Sony’s OLED TVs
At the 2007 FINETECH Show, Sony announced its intention to begin selling its 11″ OLED TVs also demonstrated at the January 2007 CES show to consumers. The OLED TVs were specified at 600 nits of brightness, 1,000,000:1 contrast with 100% NTSC color gamut and can be ~3mm thick. This OLED TV represents an improvement in brightness, contrast and form factor vs. all other display technologies. In addition, because of OLEDs’ fast response times, they don’t suffer the motion blur that affects LCD TVs.
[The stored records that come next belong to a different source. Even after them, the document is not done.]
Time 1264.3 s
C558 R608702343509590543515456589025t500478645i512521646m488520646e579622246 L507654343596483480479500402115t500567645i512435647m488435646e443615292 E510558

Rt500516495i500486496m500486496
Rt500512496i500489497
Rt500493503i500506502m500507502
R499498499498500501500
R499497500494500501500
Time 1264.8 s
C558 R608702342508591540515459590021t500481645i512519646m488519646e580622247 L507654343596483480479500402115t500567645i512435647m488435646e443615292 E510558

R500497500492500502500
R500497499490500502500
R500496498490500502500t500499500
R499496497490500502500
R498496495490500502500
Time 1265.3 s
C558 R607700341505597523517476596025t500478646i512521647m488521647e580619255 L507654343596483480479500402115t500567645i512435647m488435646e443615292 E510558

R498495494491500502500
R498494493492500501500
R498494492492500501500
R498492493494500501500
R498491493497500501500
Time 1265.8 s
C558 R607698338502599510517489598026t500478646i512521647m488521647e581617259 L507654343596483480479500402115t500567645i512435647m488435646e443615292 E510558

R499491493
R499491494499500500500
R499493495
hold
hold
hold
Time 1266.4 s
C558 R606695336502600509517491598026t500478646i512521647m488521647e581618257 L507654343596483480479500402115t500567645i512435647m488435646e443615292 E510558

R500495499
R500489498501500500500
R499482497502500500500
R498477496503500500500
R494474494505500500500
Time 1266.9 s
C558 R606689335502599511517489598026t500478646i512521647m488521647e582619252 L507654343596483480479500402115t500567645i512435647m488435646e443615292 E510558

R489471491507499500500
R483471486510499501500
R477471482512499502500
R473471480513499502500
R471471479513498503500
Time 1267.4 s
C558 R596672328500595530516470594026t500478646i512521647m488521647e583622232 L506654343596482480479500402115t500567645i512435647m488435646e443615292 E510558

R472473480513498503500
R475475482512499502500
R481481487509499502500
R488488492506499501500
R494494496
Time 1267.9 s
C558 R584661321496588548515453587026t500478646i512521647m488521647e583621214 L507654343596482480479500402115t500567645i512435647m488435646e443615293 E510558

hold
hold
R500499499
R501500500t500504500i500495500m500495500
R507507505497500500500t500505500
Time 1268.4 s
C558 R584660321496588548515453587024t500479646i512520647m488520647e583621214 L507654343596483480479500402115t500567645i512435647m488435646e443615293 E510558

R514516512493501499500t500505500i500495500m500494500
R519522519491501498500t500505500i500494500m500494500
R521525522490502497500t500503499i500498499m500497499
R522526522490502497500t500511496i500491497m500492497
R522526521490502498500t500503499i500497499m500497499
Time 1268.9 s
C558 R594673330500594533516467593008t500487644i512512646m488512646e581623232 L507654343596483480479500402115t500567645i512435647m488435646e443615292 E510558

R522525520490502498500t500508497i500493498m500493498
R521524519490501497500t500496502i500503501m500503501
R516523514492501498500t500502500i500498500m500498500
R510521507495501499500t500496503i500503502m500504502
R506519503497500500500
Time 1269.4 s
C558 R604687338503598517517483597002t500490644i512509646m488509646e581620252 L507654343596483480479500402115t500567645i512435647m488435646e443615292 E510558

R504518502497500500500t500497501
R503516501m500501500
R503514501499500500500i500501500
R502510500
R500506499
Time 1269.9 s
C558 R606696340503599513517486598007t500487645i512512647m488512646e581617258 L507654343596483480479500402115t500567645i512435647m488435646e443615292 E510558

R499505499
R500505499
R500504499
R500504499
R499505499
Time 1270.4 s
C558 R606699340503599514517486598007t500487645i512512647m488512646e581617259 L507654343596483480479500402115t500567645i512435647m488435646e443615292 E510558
The technology behind this product is small molecule OLED material and a CMOS LTPS backplane produced at their joint venture with Toyoda. The red material is the highly efficient phosphorscent type from UDC fabricated by PPG. The blue is likely from Idemitsu Kosan. It is a top emission design which improves brightness, but it also uses a color filter which lowers brightness and makes it even more costly. They went with the color filter along with the RGB OLED materials to meet their color gamut requirements. Samsung SDI, which has a more recent design, is able to achieve the same color gamut without the color filter. We would expect Sony’s next design to either exclude the color filter or go with white OLED material and maintain the color filter which would be bad news for UDC unless they went with UDC’s white material.
Sony indicated this product would be priced a few times higher than a similarly sized LCD TV. It will be produced at a rate of 1,000 units per month. They hope this product will become a status symbol. Would you buy this product for $750 – $1000? How much more would you pay? How much more would you pay for a 40″ OLED TV vs. a 40″ LCD TV?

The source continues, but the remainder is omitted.